Environment: Commission takes Ireland back to court over septic tanks and asks for a fine

A year and a half after a previous Court ruling, Ireland has still not adopted the necessary measures to ensure that septic tanks go through adequate checks and inspections in order to protect human health and the environment. On the recommendation of Environment Commissioner Janez Potočnik, the Commission is therefore referring Ireland back to the EU Court of Justice and asking the Court to impose a lump-sum fine of €2.7 million and a daily penalty payment of € 26,173.

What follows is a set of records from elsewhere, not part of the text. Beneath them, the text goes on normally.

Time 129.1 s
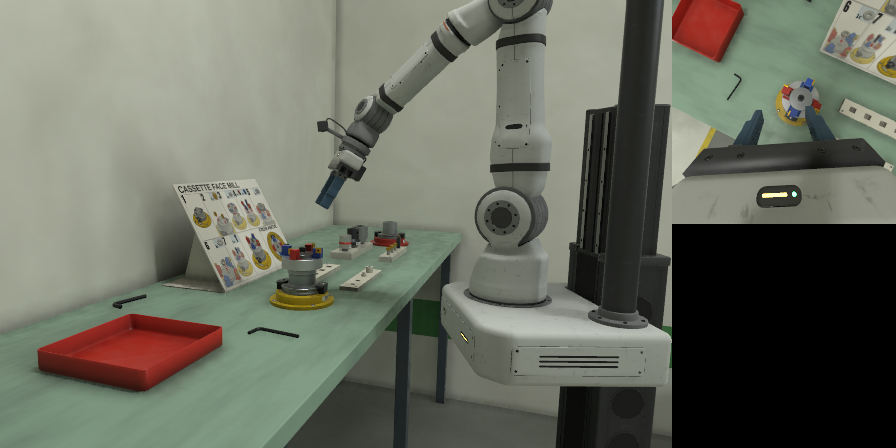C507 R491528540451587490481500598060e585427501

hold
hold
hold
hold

Under the EU Waste Framework Directive domestic waste water involving septic tanks or other individual waste water treatment must be recovered or disposed of without endangering human health or the environment. In October 2009, the EU Court of Justice (ECJ) ruled that Ireland had not adopted adequate measures to comply with this requirement. Irish legislation lacks in particular systematic periodic checks and inspections.

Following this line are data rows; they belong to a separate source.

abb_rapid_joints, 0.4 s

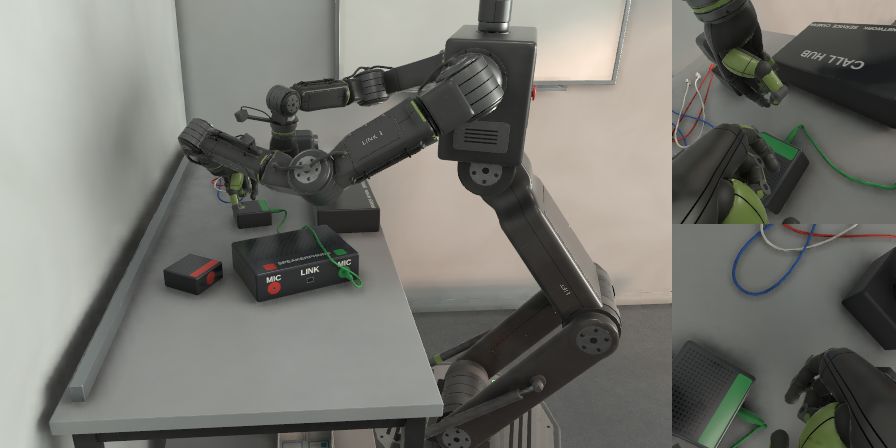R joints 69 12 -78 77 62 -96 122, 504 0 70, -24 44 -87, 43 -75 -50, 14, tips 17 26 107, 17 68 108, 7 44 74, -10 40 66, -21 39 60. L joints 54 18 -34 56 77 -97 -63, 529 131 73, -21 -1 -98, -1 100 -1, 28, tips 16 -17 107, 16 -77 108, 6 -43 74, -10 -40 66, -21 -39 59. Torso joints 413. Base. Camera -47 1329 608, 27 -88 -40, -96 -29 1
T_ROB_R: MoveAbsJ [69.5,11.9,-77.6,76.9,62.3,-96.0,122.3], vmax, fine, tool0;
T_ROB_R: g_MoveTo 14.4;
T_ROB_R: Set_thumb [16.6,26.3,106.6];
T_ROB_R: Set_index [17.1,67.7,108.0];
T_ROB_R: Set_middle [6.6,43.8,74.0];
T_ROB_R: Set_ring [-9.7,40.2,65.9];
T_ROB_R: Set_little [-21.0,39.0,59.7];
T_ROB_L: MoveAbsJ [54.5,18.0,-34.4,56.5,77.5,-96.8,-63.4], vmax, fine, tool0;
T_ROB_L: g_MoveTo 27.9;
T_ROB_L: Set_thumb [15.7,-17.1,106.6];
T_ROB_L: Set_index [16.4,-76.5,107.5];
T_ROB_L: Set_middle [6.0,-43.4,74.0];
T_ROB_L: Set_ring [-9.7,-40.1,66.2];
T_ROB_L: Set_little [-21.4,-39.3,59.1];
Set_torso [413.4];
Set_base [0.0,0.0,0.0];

Following the Court judgement, Ireland was required to adopt the necessary legislation, which ought to have been in place by April 1993. Despite an earlier warning from the Commission (see IP/10/1582), Ireland is still in the process of preparing these measures. While the Commission has recently seen some positive steps taken, it is not satisfied with the slow pace of progress in complying with the requirements of the ECJ judgment.It is therefore referring Ireland back to the Court and asking for a lump-sum fine of €2.7 million and a daily penalty payment of €26,173 as long as the infringement persists after the second Court ruling. To calculate the level of fine proposed to the Court, the Commission takes into consideration the seriousness of the infringement and the Member State's ability to pay.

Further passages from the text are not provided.